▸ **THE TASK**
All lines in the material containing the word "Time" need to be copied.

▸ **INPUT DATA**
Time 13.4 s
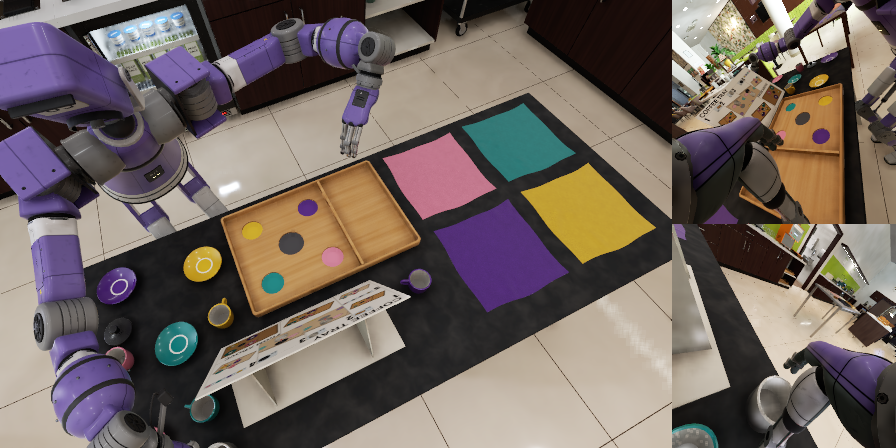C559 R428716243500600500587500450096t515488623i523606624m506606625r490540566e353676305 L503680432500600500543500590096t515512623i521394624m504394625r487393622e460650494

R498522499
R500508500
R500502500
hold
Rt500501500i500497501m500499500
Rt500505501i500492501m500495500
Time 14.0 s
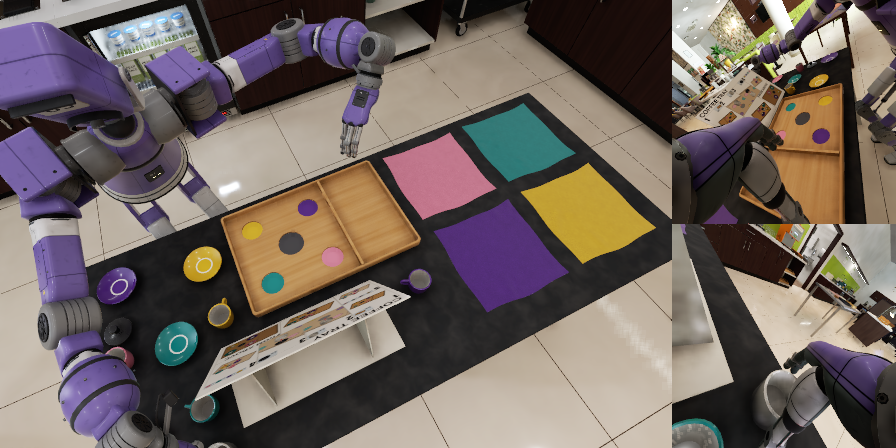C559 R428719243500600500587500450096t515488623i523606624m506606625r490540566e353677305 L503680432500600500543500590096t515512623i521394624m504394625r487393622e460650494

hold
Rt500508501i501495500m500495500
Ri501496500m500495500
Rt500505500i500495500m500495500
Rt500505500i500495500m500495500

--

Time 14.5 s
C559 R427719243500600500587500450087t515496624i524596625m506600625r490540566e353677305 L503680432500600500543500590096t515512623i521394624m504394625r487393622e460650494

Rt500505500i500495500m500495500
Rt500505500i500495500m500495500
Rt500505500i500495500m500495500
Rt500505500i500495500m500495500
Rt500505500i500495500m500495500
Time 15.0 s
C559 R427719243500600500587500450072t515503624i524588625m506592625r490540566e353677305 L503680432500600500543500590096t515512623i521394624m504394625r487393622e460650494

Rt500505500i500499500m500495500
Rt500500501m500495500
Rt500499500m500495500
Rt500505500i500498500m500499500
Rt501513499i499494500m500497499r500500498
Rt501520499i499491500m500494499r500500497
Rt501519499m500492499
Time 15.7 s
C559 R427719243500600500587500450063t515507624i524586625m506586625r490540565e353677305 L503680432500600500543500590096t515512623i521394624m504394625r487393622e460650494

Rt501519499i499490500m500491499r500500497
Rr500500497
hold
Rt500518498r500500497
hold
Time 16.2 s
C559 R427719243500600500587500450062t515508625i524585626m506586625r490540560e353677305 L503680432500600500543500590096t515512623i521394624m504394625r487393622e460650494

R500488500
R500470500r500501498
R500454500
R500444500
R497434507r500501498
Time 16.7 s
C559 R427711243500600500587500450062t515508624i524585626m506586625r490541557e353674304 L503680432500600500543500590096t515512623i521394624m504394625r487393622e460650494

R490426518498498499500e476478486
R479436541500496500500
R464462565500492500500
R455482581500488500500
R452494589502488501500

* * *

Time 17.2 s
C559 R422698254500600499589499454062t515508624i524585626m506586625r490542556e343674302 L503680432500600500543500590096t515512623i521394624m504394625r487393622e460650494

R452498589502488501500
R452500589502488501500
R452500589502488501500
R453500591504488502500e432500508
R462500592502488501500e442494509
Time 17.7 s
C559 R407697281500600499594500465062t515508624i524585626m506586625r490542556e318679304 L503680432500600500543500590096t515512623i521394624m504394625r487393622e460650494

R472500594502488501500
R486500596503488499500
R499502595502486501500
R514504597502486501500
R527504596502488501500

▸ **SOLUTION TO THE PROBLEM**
Time 13.4 s
Time 14.0 s
Time 14.5 s
Time 15.0 s
Time 15.7 s
Time 16.2 s
Time 16.7 s
Time 17.2 s
Time 17.7 s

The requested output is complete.